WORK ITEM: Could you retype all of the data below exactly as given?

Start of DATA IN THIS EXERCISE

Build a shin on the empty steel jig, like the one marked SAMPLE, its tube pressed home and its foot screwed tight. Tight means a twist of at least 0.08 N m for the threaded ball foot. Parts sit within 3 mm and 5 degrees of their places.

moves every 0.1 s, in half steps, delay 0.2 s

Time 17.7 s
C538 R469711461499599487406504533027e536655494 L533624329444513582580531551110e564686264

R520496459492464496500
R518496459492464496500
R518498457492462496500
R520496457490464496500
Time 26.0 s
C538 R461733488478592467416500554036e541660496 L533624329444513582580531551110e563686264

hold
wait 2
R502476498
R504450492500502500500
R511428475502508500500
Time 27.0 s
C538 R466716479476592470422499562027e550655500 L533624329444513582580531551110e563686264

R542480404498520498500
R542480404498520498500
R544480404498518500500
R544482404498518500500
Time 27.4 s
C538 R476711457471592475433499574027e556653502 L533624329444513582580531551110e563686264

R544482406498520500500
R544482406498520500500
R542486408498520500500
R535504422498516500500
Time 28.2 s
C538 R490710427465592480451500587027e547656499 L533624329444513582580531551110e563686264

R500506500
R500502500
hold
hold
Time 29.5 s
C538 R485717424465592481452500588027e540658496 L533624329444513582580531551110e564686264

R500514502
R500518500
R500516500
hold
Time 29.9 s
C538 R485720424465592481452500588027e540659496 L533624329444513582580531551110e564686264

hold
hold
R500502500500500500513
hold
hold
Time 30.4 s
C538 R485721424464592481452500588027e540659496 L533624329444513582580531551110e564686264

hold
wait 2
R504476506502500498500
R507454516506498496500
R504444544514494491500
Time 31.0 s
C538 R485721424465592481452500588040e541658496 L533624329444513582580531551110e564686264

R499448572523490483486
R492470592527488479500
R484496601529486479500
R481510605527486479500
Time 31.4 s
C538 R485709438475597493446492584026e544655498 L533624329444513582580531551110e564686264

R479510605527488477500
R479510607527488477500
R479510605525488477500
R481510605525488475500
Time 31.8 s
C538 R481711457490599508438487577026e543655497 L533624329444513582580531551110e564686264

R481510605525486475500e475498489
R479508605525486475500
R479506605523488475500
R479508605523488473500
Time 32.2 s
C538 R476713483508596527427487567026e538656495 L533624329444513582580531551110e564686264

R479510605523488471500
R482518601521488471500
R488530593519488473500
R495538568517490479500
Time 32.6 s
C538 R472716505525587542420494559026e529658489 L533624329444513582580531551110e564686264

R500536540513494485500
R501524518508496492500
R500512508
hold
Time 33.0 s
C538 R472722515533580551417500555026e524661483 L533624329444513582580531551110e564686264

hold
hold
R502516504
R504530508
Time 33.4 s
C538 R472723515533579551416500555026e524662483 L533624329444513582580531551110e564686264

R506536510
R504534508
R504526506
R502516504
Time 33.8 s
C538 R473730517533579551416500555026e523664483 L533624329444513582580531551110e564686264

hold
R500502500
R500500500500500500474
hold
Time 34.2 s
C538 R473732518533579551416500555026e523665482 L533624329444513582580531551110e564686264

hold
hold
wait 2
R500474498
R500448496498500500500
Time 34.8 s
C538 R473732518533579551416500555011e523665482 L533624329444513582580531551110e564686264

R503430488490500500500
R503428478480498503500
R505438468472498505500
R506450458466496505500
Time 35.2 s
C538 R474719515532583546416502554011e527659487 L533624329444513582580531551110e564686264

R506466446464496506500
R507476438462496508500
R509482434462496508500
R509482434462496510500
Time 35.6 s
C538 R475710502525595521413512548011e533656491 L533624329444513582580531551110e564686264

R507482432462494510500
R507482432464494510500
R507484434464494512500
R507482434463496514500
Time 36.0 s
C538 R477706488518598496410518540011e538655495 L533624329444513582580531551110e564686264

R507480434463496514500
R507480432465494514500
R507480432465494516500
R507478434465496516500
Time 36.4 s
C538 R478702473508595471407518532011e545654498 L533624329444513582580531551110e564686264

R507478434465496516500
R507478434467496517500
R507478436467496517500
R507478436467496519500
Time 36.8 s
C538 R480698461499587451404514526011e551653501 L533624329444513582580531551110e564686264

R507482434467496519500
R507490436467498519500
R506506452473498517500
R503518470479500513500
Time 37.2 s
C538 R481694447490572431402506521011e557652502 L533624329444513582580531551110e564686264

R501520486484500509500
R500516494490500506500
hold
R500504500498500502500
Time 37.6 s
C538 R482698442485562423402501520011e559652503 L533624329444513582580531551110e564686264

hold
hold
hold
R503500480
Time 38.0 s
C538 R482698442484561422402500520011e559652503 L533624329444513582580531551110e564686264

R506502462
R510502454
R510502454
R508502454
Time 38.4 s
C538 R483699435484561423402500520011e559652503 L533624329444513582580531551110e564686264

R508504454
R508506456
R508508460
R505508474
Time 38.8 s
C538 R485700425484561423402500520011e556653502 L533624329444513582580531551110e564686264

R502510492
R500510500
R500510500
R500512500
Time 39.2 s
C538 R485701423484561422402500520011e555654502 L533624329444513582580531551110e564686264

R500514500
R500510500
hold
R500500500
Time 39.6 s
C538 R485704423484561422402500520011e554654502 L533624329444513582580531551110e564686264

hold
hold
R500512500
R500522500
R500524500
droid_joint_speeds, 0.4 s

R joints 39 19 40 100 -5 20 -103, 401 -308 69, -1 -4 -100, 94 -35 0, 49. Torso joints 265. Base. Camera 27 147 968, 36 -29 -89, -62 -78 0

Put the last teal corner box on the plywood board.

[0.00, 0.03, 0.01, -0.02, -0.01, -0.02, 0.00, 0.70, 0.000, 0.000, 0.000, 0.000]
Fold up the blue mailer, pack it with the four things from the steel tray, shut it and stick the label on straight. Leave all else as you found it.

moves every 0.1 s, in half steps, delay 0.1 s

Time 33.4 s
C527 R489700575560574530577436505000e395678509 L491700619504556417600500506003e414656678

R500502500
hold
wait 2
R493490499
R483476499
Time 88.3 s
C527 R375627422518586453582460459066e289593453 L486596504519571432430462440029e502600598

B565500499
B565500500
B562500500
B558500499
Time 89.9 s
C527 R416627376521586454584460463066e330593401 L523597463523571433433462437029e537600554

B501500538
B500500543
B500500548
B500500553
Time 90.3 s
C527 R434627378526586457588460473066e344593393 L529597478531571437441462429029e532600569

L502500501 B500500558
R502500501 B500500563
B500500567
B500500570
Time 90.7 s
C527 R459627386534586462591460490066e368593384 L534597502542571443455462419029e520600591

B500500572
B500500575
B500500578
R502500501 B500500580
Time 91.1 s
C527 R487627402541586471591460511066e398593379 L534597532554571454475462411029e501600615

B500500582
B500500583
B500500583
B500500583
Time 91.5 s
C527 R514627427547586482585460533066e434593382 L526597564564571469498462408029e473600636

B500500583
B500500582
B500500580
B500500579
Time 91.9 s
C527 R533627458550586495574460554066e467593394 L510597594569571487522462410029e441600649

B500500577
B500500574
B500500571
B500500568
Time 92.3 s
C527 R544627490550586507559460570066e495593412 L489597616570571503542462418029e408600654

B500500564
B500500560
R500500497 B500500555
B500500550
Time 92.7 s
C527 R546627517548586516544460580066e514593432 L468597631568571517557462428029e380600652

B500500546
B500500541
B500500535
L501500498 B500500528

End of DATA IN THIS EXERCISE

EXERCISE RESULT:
Build a shin on the empty steel jig, like the one marked SAMPLE, its tube pressed home and its foot screwed tight. Tight means a twist of at least 0.08 N m for the threaded ball foot. Parts sit within 3 mm and 5 degrees of their places.

moves every 0.1 s, in half steps, delay 0.2 s

Time 17.7 s
C538 R469711461499599487406504533027e536655494 L533624329444513582580531551110e564686264

R520496459492464496500
R518496459492464496500
R518498457492462496500
R520496457490464496500
Time 26.0 s
C538 R461733488478592467416500554036e541660496 L533624329444513582580531551110e563686264

hold
wait 2
R502476498
R504450492500502500500
R511428475502508500500
Time 27.0 s
C538 R466716479476592470422499562027e550655500 L533624329444513582580531551110e563686264

R542480404498520498500
R542480404498520498500
R544480404498518500500
R544482404498518500500
Time 27.4 s
C538 R476711457471592475433499574027e556653502 L533624329444513582580531551110e563686264

R544482406498520500500
R544482406498520500500
R542486408498520500500
R535504422498516500500
Time 28.2 s
C538 R490710427465592480451500587027e547656499 L533624329444513582580531551110e563686264

R500506500
R500502500
hold
hold
Time 29.5 s
C538 R485717424465592481452500588027e540658496 L533624329444513582580531551110e564686264

R500514502
R500518500
R500516500
hold
Time 29.9 s
C538 R485720424465592481452500588027e540659496 L533624329444513582580531551110e564686264

hold
hold
R500502500500500500513
hold
hold
Time 30.4 s
C538 R485721424464592481452500588027e540659496 L533624329444513582580531551110e564686264

hold
wait 2
R504476506502500498500
R507454516506498496500
R504444544514494491500
Time 31.0 s
C538 R485721424465592481452500588040e541658496 L533624329444513582580531551110e564686264

R499448572523490483486
R492470592527488479500
R484496601529486479500
R481510605527486479500
Time 31.4 s
C538 R485709438475597493446492584026e544655498 L533624329444513582580531551110e564686264

R479510605527488477500
R479510607527488477500
R479510605525488477500
R481510605525488475500
Time 31.8 s
C538 R481711457490599508438487577026e543655497 L533624329444513582580531551110e564686264

R481510605525486475500e475498489
R479508605525486475500
R479506605523488475500
R479508605523488473500
Time 32.2 s
C538 R476713483508596527427487567026e538656495 L533624329444513582580531551110e564686264

R479510605523488471500
R482518601521488471500
R488530593519488473500
R495538568517490479500
Time 32.6 s
C538 R472716505525587542420494559026e529658489 L533624329444513582580531551110e564686264

R500536540513494485500
R501524518508496492500
R500512508
hold
Time 33.0 s
C538 R472722515533580551417500555026e524661483 L533624329444513582580531551110e564686264

hold
hold
R502516504
R504530508
Time 33.4 s
C538 R472723515533579551416500555026e524662483 L533624329444513582580531551110e564686264

R506536510
R504534508
R504526506
R502516504
Time 33.8 s
C538 R473730517533579551416500555026e523664483 L533624329444513582580531551110e564686264

hold
R500502500
R500500500500500500474
hold
Time 34.2 s
C538 R473732518533579551416500555026e523665482 L533624329444513582580531551110e564686264

hold
hold
wait 2
R500474498
R500448496498500500500
Time 34.8 s
C538 R473732518533579551416500555011e523665482 L533624329444513582580531551110e564686264

R503430488490500500500
R503428478480498503500
R505438468472498505500
R506450458466496505500
Time 35.2 s
C538 R474719515532583546416502554011e527659487 L533624329444513582580531551110e564686264

R506466446464496506500
R507476438462496508500
R509482434462496508500
R509482434462496510500
Time 35.6 s
C538 R475710502525595521413512548011e533656491 L533624329444513582580531551110e564686264

R507482432462494510500
R507482432464494510500
R507484434464494512500
R507482434463496514500
Time 36.0 s
C538 R477706488518598496410518540011e538655495 L533624329444513582580531551110e564686264

R507480434463496514500
R507480432465494514500
R507480432465494516500
R507478434465496516500
Time 36.4 s
C538 R478702473508595471407518532011e545654498 L533624329444513582580531551110e564686264

R507478434465496516500
R507478434467496517500
R507478436467496517500
R507478436467496519500
Time 36.8 s
C538 R480698461499587451404514526011e551653501 L533624329444513582580531551110e564686264

R507482434467496519500
R507490436467498519500
R506506452473498517500
R503518470479500513500
Time 37.2 s
C538 R481694447490572431402506521011e557652502 L533624329444513582580531551110e564686264

R501520486484500509500
R500516494490500506500
hold
R500504500498500502500
Time 37.6 s
C538 R482698442485562423402501520011e559652503 L533624329444513582580531551110e564686264

hold
hold
hold
R503500480
Time 38.0 s
C538 R482698442484561422402500520011e559652503 L533624329444513582580531551110e564686264

R506502462
R510502454
R510502454
R508502454
Time 38.4 s
C538 R483699435484561423402500520011e559652503 L533624329444513582580531551110e564686264

R508504454
R508506456
R508508460
R505508474
Time 38.8 s
C538 R485700425484561423402500520011e556653502 L533624329444513582580531551110e564686264

R502510492
R500510500
R500510500
R500512500
Time 39.2 s
C538 R485701423484561422402500520011e555654502 L533624329444513582580531551110e564686264

R500514500
R500510500
hold
R500500500
Time 39.6 s
C538 R485704423484561422402500520011e554654502 L533624329444513582580531551110e564686264

hold
hold
R500512500
R500522500
R500524500
droid_joint_speeds, 0.4 s

R joints 39 19 40 100 -5 20 -103, 401 -308 69, -1 -4 -100, 94 -35 0, 49. Torso joints 265. Base. Camera 27 147 968, 36 -29 -89, -62 -78 0

Put the last teal corner box on the plywood board.

[0.00, 0.03, 0.01, -0.02, -0.01, -0.02, 0.00, 0.70, 0.000, 0.000, 0.000, 0.000]
Fold up the blue mailer, pack it with the four things from the steel tray, shut it and stick the label on straight. Leave all else as you found it.

moves every 0.1 s, in half steps, delay 0.1 s

Time 33.4 s
C527 R489700575560574530577436505000e395678509 L491700619504556417600500506003e414656678

R500502500
hold
wait 2
R493490499
R483476499
Time 88.3 s
C527 R375627422518586453582460459066e289593453 L486596504519571432430462440029e502600598

B565500499
B565500500
B562500500
B558500499
Time 89.9 s
C527 R416627376521586454584460463066e330593401 L523597463523571433433462437029e537600554

B501500538
B500500543
B500500548
B500500553
Time 90.3 s
C527 R434627378526586457588460473066e344593393 L529597478531571437441462429029e532600569

L502500501 B500500558
R502500501 B500500563
B500500567
B500500570
Time 90.7 s
C527 R459627386534586462591460490066e368593384 L534597502542571443455462419029e520600591

B500500572
B500500575
B500500578
R502500501 B500500580
Time 91.1 s
C527 R487627402541586471591460511066e398593379 L534597532554571454475462411029e501600615

B500500582
B500500583
B500500583
B500500583
Time 91.5 s
C527 R514627427547586482585460533066e434593382 L526597564564571469498462408029e473600636

B500500583
B500500582
B500500580
B500500579
Time 91.9 s
C527 R533627458550586495574460554066e467593394 L510597594569571487522462410029e441600649

B500500577
B500500574
B500500571
B500500568
Time 92.3 s
C527 R544627490550586507559460570066e495593412 L489597616570571503542462418029e408600654

B500500564
B500500560
R500500497 B500500555
B500500550
Time 92.7 s
C527 R546627517548586516544460580066e514593432 L468597631568571517557462428029e380600652

B500500546
B500500541
B500500535
L501500498 B500500528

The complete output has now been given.